De procedure begon met een tussenvonnis op 19 september 2023, gevolgd door een mondelinge behandeling op 7 december 2023. [eiser] vorderde betaling van € 2.396,65, bestaande uit onbetaalde facturen, rente en buitengerechtelijke incassokosten. [gedaagde] betwistte de betalingsverplichting en stelde dat de overeenkomst op 7 november 2022 was beëindigd. De kantonrechter oordeelde dat er geen juridische grondslag was voor deze beëindiging en dat [gedaagde] de facturen moest betalen. De rechter heeft ook de buitengerechtelijke incassokosten en proceskosten toegewezen aan [eiser].

Uitspraak

RECHTBANKOVERIJSSEL
Civiel recht
Kantonrechter
Zittingsplaats Zwolle
Zaaknummer: 10639060 \ CV EXPL 23-3027
Vonnis van 9 januari 2024
in de zaak van
[eiser],
handelend onder de naam
[bedrijf 1],
uit [woonplaats 1],
eisende partij,
hierna te noemen: [eiser],
gemachtigde: mr. Th. van Wijngaarden,
tegen
[gedaagde],
handelend onder de naam
[bedrijf 2],
uit [woonplaats 2],
gedaagde partij,
hierna te noemen: [gedaagde],
procederend in persoon.

1.De procedure

1.1.
Het verloop van de procedure blijkt uit:
- het tussenvonnis van 19 september 2023,
- de akte van [eiser] met producties,
- de mondelinge behandeling van 7 december 2023, waarvan door de griffier aantekeningen zijn gemaakt en waar [gedaagde] twee producties heeft ingebracht.
1.2.
Ten slotte is vonnis bepaald.

2.Waar gaat deze zaak over?

2.1.
[eiser] heeft in opdracht van [gedaagde] marketingwerkzaamheden verricht ten behoeve van een beurs die [gedaagde] organiseerde. Afgesproken is dat [gedaagde] hiervoor € 5.000,00 zou betalen, in zes maandelijks te betalen termijnen. Omdat [gedaagde] ontevreden is over de werkzaamheden van [eiser], heeft zij de laatste twee facturen niet betaald.
2.2.
De kantonrechter is van oordeel dat [gedaagde] de laatste twee facturen alsnog moet betalen. Zij zal hierna uitleggen hoe zij tot die beslissing is gekomen.
3. De feiten
3.1.
De eenmanszaak van [eiser] is actief in de marketingbranche.
3.2.
[gedaagde] heeft een eenmanszaak die beurzen en evenementen organiseert. Zij heeft [eiser] gevraagd marketingwerkzaamheden te verrichten ten behoeve van een massage en complementair vakbeurs die op 3 en 4 maart 2023 zou plaatsvinden.
3.3.
Per e-mail van 5 september 2022 heeft [eiser] een opdrachtbevestiging naar [gedaagde] verstuurd.

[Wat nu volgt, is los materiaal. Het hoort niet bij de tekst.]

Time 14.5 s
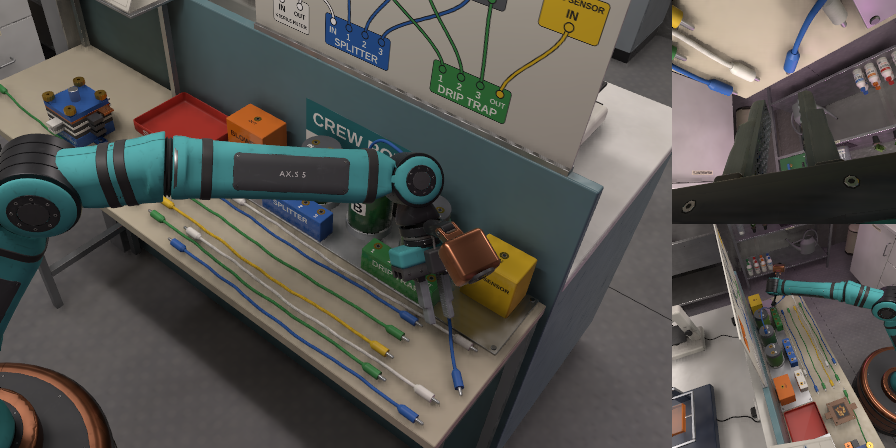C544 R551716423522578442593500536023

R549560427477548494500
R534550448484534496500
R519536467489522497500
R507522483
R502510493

Daarin staat onder andere het volgende:
“ (…) In dit overzicht de gemaakte afspraken. Mocht er nog iets ontbreken of anders moeten, laat het horen svp. We gaan jullie helpen met de marketing van de beurs in maart, op de volgende manieren:

Het inrichten en (mede) vullen van de sociale kanalen (platform: ContentStudio)

We zetten een LinkedIn bot aan het werk om contacten te leggen met potentiële exposanten (contactselectie doen we samen)

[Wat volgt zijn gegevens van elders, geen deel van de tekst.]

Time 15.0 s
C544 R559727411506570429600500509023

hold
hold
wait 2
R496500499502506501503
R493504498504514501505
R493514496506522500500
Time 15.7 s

Opzetten en optimaliseren van de Google Ads campagne (primair op exposanten gericht)

Opzetten en optimaliseren van de Facebook campagne (we helpen om het Facebook account weer productief te krijgen, c.q. via een workaround)(ook primair op de exposant gericht)
Het zwaartepunt van de advertising gaat liggen in de periode september tot december. En in de maand februari van 2023. De social media posting gaat gewoon door gedurende de hele periode. [gedaagde] doet dit zelf (de incidentele posts) maar wij richten een proces in wat zelfstandig kan draaien (en helpen [gedaagde] wanneer nodig). (…)
Onze begroting voor dit project is €5.000 ex. btw. Gedurende 6 maanden, aan het begin van de maand te factureren, met een termijn van 30 dagen. (…)”
3.4.
In de e-mail van 7 november 2022 heeft [gedaagde] naar [eiser] geschreven dat de resultaten van het werven van exposanten tegenvallen, dat zij daarmee wil stoppen en dat zij nog één maand vol wil inzetten op de bezoekers. Verder heeft zij voorgesteld om november, december en januari geen werkzaamheden te verrichten (en die maanden ook niet te factureren).
3.5.
[eiser] heeft dezelfde dag afwijzend op het voorstel van [gedaagde] gereageerd. De toelichting die [eiser] daarbij heeft gegeven is dat er geen sprake is van een service die je aan of uit kunt zetten en dat het meeste werk al is verricht en [gedaagde] momenteel in de onderhoudsfase zit.
3.6.
Op 17 november 2022 zijn er nieuwe afspraken vastgelegd. Afgesproken is dat de factuur over de maand november 2022 zal worden gecrediteerd, dat [gedaagde] gebruik kan blijven maken van de door [eiser] aangeboden marketingtools en dat [eiser] het onderhoud blijft doen en in februari 2023 zal helpen met het opzetten van de bezoekerscampagne.
3.7.
[gedaagde] heeft de facturen over september, oktober en december 2022 betaald. Zij heeft de facturen over januari en februari 2023 (in totaal € 2.015,86) onbetaald gelaten.

4.Het geschil

4.1.
[eiser] vordert betaling van € 2.396,65, met rente. Dit bedrag bestaat uit € 2.015,86 aan niet-betaalde facturen, € 78,41 aan rente daarover tot de datum van de dagvaarding en
€ 302,38 aan buitengerechtelijke incassokosten.
4.2.
[eiser] legt aan zijn vordering ten grondslag dat partijen een overeenkomst zijn aangegaan en dat [gedaagde], ook nadat zij bij herhaling tot betaling is gesommeerd, haar betalingsverplichting niet is nagekomen.
4.3.
[gedaagde] betwist dat zij de facturen moet betalen: in de eerste plaats omdat [eiser] de verplichtingen uit de overeenkomst niet is nagekomen en daarnaast omdat zij de overeenkomst op 7 november 2022 heeft beëindigd.
4.4.
Op de stellingen van partijen wordt hierna, voor zover nodig, nader ingegaan.

5.De beoordeling

Is de overeenkomst nagekomen?
5.1.
[eiser] stelt dat [gedaagde] haar betalingsverplichting uit de overeenkomst niet is nagekomen en vordert in deze zaak nakoming daarvan. [gedaagde] erkent dat zij de facturen niet heeft betaald. Zij stelt dat zij die facturen ook niet hoeft te betalen, omdat [eiser] zijn deel van de overeenkomst niet is nagekomen.
5.2.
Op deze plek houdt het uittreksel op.